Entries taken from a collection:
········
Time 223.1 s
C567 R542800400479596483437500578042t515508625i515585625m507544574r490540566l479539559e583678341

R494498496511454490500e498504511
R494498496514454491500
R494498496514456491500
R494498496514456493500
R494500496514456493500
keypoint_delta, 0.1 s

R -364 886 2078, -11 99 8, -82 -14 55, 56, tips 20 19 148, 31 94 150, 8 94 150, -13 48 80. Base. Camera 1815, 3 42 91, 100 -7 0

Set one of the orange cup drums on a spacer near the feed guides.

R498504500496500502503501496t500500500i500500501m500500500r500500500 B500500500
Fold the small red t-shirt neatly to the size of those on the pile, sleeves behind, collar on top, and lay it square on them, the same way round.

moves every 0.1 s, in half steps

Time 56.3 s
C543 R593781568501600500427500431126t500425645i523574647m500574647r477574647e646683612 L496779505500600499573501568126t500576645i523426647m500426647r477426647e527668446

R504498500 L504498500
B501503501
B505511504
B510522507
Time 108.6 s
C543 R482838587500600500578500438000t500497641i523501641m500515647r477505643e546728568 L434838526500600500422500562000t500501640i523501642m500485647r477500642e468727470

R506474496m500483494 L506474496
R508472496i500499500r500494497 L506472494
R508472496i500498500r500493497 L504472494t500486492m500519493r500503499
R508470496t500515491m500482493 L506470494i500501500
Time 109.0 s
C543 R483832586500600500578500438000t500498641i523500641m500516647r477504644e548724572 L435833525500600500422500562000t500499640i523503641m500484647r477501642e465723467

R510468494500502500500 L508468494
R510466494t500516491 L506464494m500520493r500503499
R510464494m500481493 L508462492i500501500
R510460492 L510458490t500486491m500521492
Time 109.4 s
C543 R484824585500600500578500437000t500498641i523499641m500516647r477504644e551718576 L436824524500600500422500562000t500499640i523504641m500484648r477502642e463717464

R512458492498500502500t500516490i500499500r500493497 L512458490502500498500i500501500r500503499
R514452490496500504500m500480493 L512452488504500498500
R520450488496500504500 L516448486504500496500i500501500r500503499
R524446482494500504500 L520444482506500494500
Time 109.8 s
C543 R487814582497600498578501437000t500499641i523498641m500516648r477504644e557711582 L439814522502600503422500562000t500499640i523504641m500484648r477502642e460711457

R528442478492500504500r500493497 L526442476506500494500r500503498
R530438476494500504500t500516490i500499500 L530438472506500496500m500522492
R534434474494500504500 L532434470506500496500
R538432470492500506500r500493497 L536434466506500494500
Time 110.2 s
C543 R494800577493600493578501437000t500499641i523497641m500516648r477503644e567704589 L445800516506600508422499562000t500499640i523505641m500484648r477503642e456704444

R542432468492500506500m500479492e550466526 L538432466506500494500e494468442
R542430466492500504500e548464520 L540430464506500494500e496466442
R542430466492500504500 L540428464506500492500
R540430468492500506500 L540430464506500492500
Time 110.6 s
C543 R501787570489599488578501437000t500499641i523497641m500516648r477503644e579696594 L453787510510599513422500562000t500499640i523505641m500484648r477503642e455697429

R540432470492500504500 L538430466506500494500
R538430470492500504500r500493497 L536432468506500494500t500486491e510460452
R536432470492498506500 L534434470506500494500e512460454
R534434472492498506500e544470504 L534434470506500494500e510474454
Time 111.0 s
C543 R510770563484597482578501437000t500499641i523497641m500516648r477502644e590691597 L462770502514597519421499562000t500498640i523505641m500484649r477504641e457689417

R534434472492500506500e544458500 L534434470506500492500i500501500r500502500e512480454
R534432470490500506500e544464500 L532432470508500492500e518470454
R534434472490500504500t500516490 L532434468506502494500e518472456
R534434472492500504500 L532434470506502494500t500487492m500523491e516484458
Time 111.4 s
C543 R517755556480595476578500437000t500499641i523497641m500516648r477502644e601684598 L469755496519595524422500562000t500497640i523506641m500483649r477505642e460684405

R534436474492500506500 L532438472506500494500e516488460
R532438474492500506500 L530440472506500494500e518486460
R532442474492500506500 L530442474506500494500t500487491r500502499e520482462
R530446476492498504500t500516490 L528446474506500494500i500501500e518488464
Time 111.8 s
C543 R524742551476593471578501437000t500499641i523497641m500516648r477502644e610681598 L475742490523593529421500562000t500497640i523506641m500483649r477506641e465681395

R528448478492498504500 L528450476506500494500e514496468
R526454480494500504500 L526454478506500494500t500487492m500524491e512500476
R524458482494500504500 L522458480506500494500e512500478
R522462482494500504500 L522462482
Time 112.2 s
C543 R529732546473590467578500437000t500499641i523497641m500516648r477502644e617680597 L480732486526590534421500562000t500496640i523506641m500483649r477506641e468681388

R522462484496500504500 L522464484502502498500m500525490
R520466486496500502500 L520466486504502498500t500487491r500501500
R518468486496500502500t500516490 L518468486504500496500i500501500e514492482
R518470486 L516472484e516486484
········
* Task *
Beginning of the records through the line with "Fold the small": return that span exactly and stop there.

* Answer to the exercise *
Time 223.1 s
C567 R542800400479596483437500578042t515508625i515585625m507544574r490540566l479539559e583678341

R494498496511454490500e498504511
R494498496514454491500
R494498496514456491500
R494498496514456493500
R494500496514456493500
keypoint_delta, 0.1 s

R -364 886 2078, -11 99 8, -82 -14 55, 56, tips 20 19 148, 31 94 150, 8 94 150, -13 48 80. Base. Camera 1815, 3 42 91, 100 -7 0

Set one of the orange cup drums on a spacer near the feed guides.

R498504500496500502503501496t500500500i500500501m500500500r500500500 B500500500
Fold the small red t-shirt neatly to the size of those on the pile, sleeves behind, collar on top, and lay it square on them, the same way round.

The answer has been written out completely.